Liberzon [5] gave the conditions of hybrid feedback stabilization of systems with quantized signal under the assumption of the systems being stabilized by a feedback law. De Persis [12] extended Liberzon's [5] results to the problem of stabilizing a nonlinear system by means of quantized output feedback. Gao and Chen [13] presented a new approach to quantized feedback control systems which provided stability and H∞ performance analysis as well as controller synthesis for discrete-time state-feedback control systems with logarithmic quantizers. The most significant feature is the utilization of a quantization dependent Lyapunov function. Ceragioli and De Persis [14] discussed discontinuous stabilization of nonlinear systems with quantized and switching controls, that is, considering the classical problem of stabilizing nonlinear systems in the case of the control laws which take values in a discrete set.

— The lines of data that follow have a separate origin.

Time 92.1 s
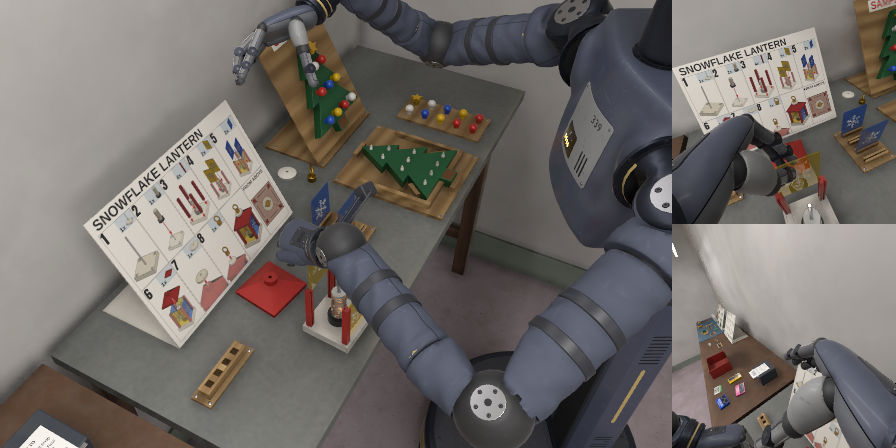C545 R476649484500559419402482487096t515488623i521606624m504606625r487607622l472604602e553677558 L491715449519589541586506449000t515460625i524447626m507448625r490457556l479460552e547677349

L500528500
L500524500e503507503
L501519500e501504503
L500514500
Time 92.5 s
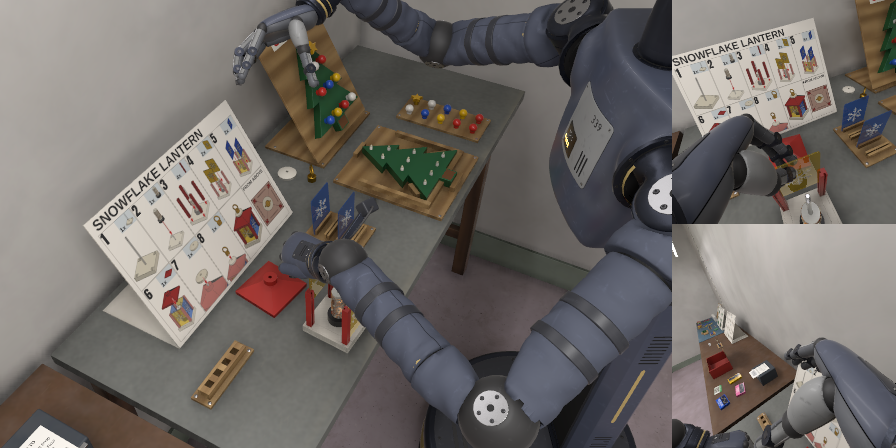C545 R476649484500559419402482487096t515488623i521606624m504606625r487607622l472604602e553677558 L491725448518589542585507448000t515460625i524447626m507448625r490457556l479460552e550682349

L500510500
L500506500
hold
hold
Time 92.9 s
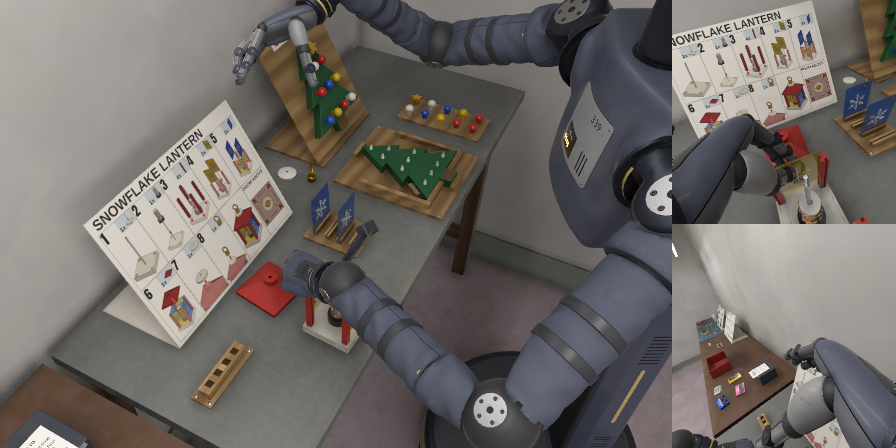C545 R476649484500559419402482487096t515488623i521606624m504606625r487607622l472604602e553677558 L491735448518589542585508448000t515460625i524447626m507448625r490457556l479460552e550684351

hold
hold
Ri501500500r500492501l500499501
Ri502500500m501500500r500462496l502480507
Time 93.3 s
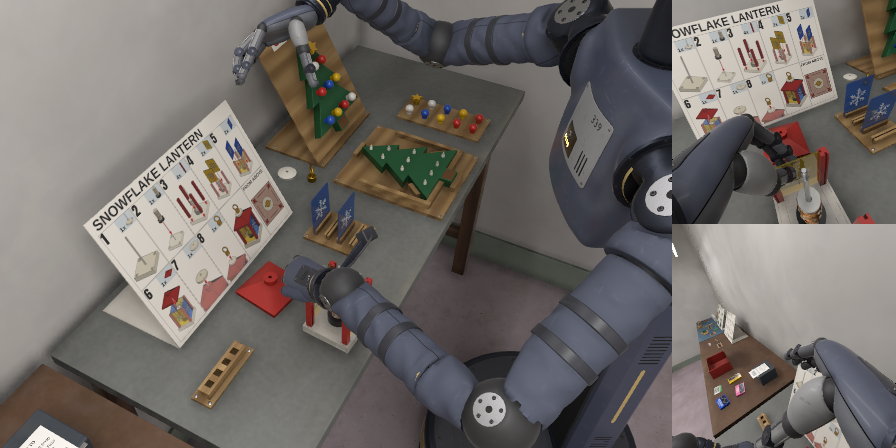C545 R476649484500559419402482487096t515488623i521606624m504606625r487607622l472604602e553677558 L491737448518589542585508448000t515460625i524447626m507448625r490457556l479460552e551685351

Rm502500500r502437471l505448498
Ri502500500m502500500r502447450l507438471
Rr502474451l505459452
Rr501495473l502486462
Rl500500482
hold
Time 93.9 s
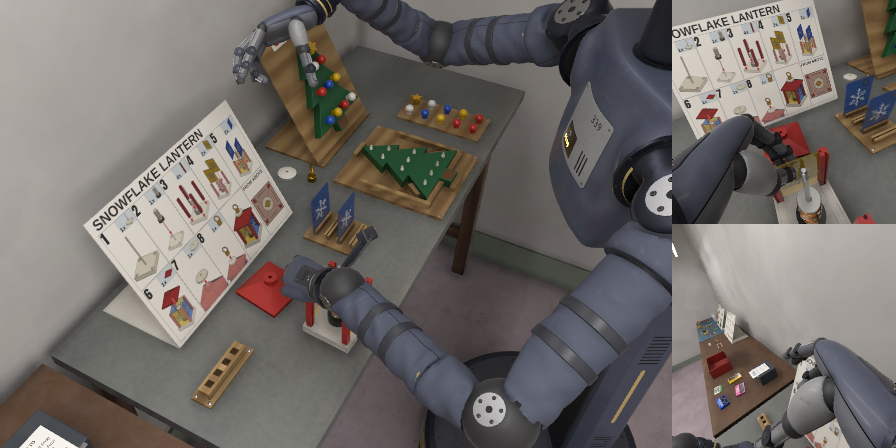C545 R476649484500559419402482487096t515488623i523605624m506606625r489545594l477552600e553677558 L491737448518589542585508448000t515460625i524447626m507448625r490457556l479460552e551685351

The well-known Takagi-Sugeno (T-S) fuzzy model (e.g., [15]) has been recognized as a popular and powerful tool in approximating and describing complex nonlinear systems. Thus, over the past ten years, the study of T-S systems has been attracting increasing attention, for instance, see [16–23]. However, so far, the study of fuzzy systems with quantized feedback was rare, for instance, [24]. In this paper, we concentrate on the problem of stabilizing fuzzy nonlinear systems via fuzzy quantized feedback. We extend the results (see, [5]) to a class of T-S fuzzy nonlinear systems with general types of quantizers affecting the state of the system. New results on the stabilization of fuzzy nonlinear systems are obtained by choosing appropriately quantized strategies and applying the Lyapunov function approach.
The paper is organized as follows. Section 2 gives the concept of quantizer and the description of fuzzy systems. New results on the stabilization of fuzzy nonlinear systems with fuzzy quantized feedback are presented in Section 3. In Section 4, an example is given to show the effectiveness of the proposed method. Conclusions are presented in Section 5.
2. Problem Statement
In this section, some notations and definition of quantizer are introduced, and the problem statement is given.
As in [5], a quantizer with general form is defined as follows.
Let z∈ℝl be the variable being quantized. A quantizer is defined as a piecewise constant function q:ℝl→D, where D is a finite subset of ℝl. This leads to a partition of ℝl into a finite number of quantization regions of the form {z∈ℝl:q(z)=i}, i∈D. These quantization regions are not assumed to have any particular shapes. We assume that there exist positive real numbers M and Δ such that the following conditions hold:|z|≤M⟹|q(z)-z|≤Δ,|z|>M⟹|q(z)|>M-Δ.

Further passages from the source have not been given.